On Monday, Thrifty Foods was selling halibut steaks for $1.28 per 100 grams.

That halibut was caught by the 50-foot-long FV Nopsa off the Queen Charlottes, where the weather has been "bad and worse," said Paul Chaddock, FAS sales manager. The vessel ties up at Masset when the weather is rough and heads out when it quiets down.

"It has been, on average, probably blowing 35 to 45 knots for the last couple of weeks," Chaddock said. A crew of six spends two to three days fishing with the longliner before delivering its catch to Prince Rupert where it is loaded into trucks and shipped south.

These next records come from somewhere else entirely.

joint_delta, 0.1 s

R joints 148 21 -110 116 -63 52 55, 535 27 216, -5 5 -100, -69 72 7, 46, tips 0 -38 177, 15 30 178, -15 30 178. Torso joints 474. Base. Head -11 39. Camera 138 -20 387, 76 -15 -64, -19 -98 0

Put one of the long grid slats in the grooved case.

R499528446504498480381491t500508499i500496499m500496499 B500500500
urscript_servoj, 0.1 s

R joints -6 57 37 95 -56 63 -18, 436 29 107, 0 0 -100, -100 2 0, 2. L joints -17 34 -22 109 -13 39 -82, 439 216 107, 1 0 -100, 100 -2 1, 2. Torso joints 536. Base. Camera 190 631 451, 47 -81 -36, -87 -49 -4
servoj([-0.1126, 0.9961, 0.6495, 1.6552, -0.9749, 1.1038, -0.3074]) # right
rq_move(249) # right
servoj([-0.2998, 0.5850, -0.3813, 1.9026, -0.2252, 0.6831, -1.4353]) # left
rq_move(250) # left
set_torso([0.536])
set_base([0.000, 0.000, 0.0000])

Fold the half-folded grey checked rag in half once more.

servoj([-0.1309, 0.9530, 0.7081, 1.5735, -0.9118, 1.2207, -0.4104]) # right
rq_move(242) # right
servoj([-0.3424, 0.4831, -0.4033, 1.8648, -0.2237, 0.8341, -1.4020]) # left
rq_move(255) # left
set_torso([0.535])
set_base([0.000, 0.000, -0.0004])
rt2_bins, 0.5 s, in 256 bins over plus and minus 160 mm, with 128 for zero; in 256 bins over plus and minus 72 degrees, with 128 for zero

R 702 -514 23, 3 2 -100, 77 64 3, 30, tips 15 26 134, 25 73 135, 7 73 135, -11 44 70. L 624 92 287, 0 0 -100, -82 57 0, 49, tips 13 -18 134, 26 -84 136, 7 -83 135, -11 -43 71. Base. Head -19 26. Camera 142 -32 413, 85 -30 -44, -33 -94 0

The Nordic Rand, another FAS vessel, is on its way to fish for halibut off Port Hardy. FAS expects to catch about 650,000 pounds of halibut this season.

FAS sells halibut out of Vancouver to wholesalers, at its own James Bay retail store, and to high-end restaurants. Thrifty Foods is the only supermarket it supplies. It also catches and sells other seafood products, including sablefish.

The company aims for a top-quality product. Halibut is cleaned carefully, packed in layers of ice and kept at a low temperature after being caught, Chaddock said. "We've got people just scrambling to get our fish."